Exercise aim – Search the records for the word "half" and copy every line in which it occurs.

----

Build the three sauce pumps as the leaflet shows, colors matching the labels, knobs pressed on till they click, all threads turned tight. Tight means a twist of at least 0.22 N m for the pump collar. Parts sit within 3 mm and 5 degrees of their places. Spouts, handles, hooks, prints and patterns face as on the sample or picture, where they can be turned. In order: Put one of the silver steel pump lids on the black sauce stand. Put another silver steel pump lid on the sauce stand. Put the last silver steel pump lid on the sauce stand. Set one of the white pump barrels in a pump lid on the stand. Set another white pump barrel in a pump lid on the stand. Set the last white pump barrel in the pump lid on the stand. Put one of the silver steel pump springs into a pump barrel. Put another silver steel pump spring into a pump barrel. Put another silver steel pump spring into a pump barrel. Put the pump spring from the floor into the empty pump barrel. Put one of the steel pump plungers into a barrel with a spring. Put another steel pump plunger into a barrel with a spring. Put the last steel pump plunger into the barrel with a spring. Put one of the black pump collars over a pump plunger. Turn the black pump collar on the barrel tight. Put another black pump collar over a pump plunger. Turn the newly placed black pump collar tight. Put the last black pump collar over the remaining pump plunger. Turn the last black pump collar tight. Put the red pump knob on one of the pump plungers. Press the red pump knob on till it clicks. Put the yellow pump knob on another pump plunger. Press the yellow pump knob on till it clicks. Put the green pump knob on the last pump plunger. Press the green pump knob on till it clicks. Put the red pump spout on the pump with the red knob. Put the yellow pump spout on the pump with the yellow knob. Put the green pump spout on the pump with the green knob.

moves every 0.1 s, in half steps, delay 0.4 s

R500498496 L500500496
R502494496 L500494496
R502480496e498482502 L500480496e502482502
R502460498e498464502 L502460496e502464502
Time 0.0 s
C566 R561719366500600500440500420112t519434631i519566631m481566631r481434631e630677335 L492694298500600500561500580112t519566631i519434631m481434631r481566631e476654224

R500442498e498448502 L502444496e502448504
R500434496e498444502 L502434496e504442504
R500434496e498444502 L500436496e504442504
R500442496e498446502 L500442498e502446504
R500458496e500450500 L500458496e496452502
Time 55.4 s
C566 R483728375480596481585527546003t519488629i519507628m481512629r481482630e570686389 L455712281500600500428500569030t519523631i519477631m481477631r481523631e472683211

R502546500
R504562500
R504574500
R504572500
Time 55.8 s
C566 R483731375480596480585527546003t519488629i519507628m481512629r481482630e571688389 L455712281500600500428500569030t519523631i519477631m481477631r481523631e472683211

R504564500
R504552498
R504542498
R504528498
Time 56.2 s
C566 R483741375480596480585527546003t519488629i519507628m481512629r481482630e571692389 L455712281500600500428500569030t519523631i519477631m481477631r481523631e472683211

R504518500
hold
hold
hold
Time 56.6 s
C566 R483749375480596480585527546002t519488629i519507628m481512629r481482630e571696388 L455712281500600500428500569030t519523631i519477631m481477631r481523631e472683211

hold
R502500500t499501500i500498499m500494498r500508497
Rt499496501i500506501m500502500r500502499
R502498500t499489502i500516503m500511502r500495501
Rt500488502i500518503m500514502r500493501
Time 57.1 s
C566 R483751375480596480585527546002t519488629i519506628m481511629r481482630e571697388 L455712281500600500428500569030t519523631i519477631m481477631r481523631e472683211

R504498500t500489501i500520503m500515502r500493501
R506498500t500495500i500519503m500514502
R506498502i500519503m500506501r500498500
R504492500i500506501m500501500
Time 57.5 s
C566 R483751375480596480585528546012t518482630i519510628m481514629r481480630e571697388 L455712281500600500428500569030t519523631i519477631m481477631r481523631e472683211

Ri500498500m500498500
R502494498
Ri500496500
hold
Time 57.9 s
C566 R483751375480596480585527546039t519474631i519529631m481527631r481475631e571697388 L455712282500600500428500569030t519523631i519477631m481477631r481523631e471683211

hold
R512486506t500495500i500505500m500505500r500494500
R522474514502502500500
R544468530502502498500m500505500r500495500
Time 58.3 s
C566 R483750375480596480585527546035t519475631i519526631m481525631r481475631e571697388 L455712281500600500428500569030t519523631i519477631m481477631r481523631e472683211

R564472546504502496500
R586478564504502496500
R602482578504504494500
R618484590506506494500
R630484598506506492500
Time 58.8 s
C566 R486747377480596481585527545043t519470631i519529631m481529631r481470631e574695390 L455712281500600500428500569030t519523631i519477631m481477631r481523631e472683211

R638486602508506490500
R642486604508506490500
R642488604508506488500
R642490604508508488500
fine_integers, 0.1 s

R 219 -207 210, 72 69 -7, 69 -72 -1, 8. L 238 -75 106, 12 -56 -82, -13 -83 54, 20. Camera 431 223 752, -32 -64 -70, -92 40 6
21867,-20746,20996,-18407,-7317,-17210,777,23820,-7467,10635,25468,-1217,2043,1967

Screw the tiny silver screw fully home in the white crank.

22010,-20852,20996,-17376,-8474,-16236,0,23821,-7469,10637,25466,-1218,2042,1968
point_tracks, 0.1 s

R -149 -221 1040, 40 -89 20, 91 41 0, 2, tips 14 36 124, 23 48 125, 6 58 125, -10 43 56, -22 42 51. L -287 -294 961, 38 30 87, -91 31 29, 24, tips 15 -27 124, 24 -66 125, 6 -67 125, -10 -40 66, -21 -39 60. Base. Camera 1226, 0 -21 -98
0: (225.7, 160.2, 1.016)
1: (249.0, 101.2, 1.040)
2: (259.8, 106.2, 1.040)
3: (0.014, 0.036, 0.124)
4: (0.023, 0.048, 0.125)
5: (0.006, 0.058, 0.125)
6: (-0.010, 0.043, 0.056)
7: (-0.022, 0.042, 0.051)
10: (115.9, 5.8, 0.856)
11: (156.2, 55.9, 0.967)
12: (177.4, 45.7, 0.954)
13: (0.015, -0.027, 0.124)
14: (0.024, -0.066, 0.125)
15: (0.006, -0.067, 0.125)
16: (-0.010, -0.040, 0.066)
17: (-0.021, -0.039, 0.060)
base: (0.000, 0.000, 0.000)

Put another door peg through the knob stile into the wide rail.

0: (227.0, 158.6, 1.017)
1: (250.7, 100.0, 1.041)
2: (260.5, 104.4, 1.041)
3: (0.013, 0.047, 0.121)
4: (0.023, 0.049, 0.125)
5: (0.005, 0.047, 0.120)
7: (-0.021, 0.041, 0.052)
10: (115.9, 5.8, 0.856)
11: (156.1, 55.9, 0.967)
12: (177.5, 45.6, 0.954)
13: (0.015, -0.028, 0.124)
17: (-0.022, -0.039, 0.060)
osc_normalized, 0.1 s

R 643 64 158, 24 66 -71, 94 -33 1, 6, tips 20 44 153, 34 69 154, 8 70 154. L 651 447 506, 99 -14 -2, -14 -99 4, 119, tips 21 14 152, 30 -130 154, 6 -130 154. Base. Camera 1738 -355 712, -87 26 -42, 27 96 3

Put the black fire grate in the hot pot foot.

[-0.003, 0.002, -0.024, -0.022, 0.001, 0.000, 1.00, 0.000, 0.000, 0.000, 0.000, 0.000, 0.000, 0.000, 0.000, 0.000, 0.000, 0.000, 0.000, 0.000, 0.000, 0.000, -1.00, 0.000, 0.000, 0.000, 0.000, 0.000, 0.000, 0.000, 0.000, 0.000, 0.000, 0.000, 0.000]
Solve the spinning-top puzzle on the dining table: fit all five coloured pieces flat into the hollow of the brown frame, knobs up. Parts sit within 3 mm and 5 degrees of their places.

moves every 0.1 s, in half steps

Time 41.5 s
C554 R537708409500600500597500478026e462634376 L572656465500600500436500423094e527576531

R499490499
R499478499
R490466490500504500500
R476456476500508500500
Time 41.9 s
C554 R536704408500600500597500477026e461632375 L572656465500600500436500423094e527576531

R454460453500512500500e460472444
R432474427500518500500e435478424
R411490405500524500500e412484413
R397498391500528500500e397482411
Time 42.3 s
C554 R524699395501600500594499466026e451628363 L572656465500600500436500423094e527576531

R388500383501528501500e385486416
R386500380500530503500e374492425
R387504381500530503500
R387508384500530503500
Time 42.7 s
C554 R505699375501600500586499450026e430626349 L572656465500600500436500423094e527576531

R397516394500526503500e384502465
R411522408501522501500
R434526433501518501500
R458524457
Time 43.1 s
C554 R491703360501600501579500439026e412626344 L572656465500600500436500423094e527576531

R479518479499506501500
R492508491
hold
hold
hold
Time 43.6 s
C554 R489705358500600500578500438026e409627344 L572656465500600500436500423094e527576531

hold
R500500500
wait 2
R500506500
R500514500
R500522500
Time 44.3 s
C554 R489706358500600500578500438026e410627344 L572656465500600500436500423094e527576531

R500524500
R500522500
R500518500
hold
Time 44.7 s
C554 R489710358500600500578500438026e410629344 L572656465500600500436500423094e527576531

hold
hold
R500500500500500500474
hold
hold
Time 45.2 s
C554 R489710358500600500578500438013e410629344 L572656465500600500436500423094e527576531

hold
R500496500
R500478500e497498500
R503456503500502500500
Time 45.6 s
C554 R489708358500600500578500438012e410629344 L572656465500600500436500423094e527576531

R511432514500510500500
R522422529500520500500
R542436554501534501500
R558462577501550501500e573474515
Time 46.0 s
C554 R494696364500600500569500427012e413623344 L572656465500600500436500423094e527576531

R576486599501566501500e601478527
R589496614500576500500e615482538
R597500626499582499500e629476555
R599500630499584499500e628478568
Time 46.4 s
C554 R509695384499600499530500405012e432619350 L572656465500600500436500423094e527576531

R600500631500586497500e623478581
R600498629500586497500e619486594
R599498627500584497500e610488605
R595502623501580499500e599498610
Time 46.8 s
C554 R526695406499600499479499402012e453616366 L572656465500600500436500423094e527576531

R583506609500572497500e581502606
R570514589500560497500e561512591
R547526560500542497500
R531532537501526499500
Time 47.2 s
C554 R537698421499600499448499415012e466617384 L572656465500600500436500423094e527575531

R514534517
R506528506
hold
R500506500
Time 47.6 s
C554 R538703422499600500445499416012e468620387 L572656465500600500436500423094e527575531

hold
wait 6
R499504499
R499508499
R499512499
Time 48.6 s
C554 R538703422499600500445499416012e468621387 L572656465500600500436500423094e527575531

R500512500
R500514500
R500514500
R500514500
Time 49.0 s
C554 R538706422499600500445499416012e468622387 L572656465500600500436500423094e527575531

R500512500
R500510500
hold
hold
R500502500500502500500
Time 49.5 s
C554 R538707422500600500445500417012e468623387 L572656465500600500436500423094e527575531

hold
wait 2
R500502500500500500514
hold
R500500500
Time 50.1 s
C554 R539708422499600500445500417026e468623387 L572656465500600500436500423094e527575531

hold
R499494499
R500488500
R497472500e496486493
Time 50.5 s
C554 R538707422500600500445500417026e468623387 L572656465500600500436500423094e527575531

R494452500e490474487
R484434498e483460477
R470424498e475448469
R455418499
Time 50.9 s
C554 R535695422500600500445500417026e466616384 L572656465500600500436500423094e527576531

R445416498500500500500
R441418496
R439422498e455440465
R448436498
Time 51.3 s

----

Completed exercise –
moves every 0.1 s, in half steps, delay 0.4 s
moves every 0.1 s, in half steps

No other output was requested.